In the last twenty years, transnational and Atlantic histories have become popular paradigms among historians in the United States as scholars have seen the benefits of looking across national borders when studying topics from slavery to the international effects of revolutions. Although these models descend in no small part from the work of Annales historians, recent generations of historians in France have been less interested in pursuing transnational work. In this essay, I will discuss one manifestation of the resistance to transnational and Atlantic models in France: the treatment of the Haitian Revolution in the 2004-2006 CAPES/Agrégation early modern history examination. The topic announced for this exam appeared broadly comparative; it asked about "Revolts and Revolutions in Europe (including Russia) and in the Americas, 1773 – 1802". The question hinted at a shift in history teaching away from Franco-French topics; in particular, it raised hopes of renewed attention to the Haitian Revolution, long cast out of popular memory.

In practice, however, the Haitian Revolution was either ignored or poorly presented in most of the manuals and bibliographies created to prepare students for the exam. To explain this lapse, I will briefly compare American and French traditions of writing about Haitian independence, focusing on different approaches to race and on the phenomenon of Atlantic history. I then turn to some specific ways in which the CAPES guides covered the Haitian Revolution with implications for what French students are – and are not – learning about race and France's colonial past.

The Haitian Revolution – the first successful rebellion of African slaves in the Americas – horrified whites throughout the Atlantic world. For slaveowners and their allies, the world was turned upside down; the very words "Saint-Domingue" conjured up a terrifying alternative universe in which whites could lose their power, their fortunes, and even their lives. For over a century, these cataclysmic effects prompted a kind of amnesia in both the United States and France in which the Haitian Revolution was erased from both popular and scholarly memory.

In the United States, this situation has been changing. Since the 1940s, several waves of scholarship have created a sizable literature on the impact of the Haitian Revolution in the United States. Historians have explored the effects of the Haitian Revolution not only on whites in different regions and political parties, but also on free and enslaved American blacks.

Scholarship on the impact of the Haitian Revolution in France, however, has been much less extensive. Whereas no less than twelve monographs treat the American reaction to the Haitian Revolution, there is only one, single-volume account of early French-Haitian relations. Groundbreaking work in the 1950s and 60s by Haitian scholars was virtually ignored in France, and only since the late 1990s have French scholars begun to turn to this topic.

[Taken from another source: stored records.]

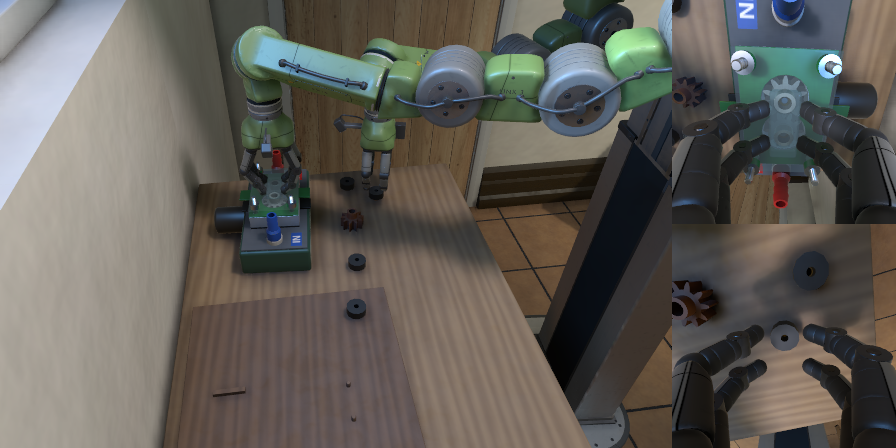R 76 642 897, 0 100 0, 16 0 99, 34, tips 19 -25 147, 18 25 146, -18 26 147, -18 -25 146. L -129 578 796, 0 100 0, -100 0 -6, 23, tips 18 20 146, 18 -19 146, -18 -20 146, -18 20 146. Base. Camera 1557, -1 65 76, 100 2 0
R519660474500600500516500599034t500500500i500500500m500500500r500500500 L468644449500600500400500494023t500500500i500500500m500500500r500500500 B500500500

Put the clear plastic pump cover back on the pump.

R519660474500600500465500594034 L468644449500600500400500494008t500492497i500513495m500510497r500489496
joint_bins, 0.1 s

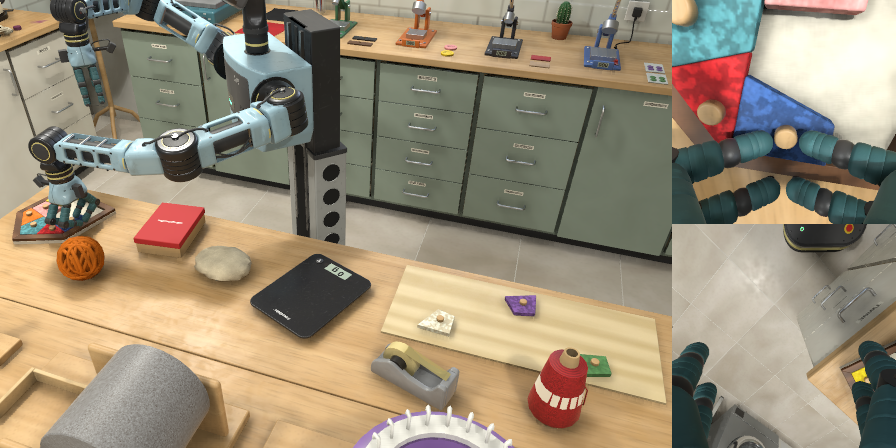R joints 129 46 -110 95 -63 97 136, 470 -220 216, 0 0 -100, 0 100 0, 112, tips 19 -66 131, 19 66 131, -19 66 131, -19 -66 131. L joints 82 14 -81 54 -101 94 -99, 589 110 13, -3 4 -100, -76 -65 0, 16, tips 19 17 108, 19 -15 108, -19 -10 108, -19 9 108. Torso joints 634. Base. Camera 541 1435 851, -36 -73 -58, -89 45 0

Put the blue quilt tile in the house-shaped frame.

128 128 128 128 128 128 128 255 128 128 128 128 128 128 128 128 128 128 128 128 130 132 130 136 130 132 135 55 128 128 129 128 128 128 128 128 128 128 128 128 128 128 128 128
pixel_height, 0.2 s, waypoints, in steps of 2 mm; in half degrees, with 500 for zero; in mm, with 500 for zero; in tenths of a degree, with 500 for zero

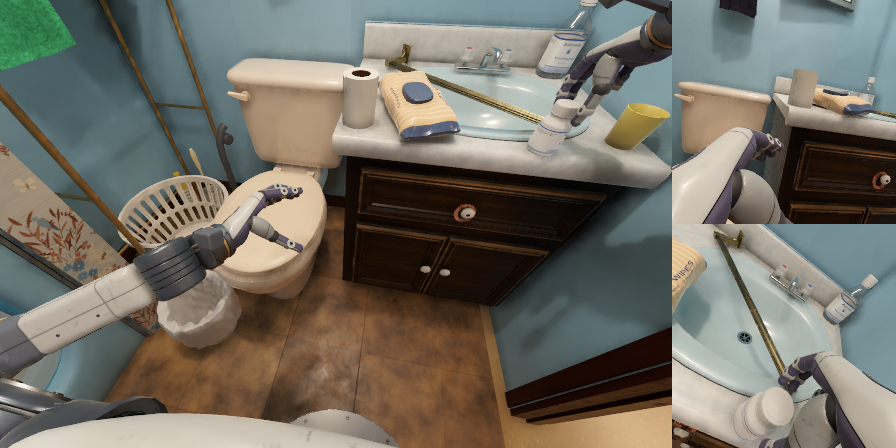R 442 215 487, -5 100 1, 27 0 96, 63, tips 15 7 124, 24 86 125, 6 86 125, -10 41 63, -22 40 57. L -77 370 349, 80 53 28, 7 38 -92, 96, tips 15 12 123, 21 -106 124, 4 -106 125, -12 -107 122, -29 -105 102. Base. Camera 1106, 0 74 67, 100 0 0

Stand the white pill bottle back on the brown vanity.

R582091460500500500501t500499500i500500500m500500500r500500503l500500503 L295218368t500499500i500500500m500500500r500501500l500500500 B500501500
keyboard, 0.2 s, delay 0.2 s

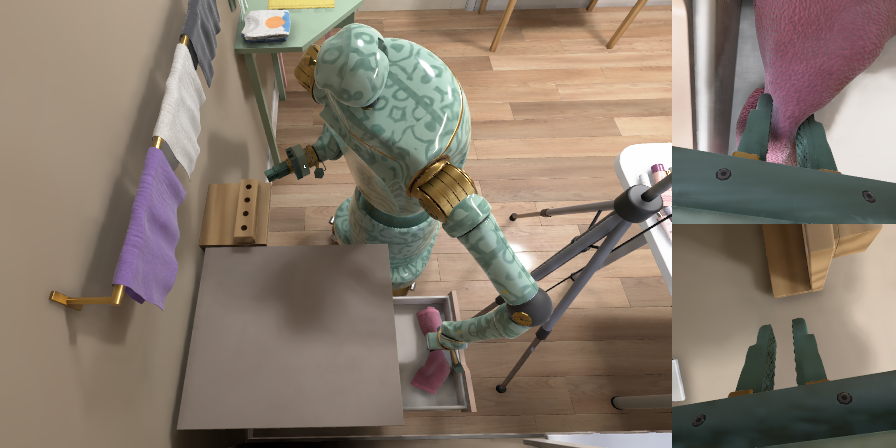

What accounts for this disparity in remembering Haiti? Elsewhere, I have considered several factors ranging from American foreign policy to institutional differences to the ways the histories of slavery and race have been treated in the United States and in France. Indeed, though these countries share slaveholding pasts, they have followed different paths in studying and remembering them. In the United States, a Civil War and a Civil Rights movement have made citizens acutely conscious of race, even if they have not always agreed about how to regard its historical legacy. Studies of race have become a staple of university history curricula.

In metropolitan France, however, the story looks different. Until very recently, both lay people and scholars shared what the late Yves Benot called a national amnesia (oubli) about the history of slavery. Textbooks do not cover the topic, and it barely appears even in university curricula. This lack of interest can be explained in part by the fact that both colonial expansion and the plantation system took place outside the hexagon, making slavery seem less central to France's past. The more recent colonial traumas of Indochina and Algeria have also made the history of the first empire – and thus the history of slavery – seem a distant and less relevant part of national history. While a 2001 law (the loi Taubira) finally acknowledged the evils of France's slaveholding past, it was seemingly eviscerated by the infamous law of February 2005, which mandated that schools teach about the "positive" value of French colonialism.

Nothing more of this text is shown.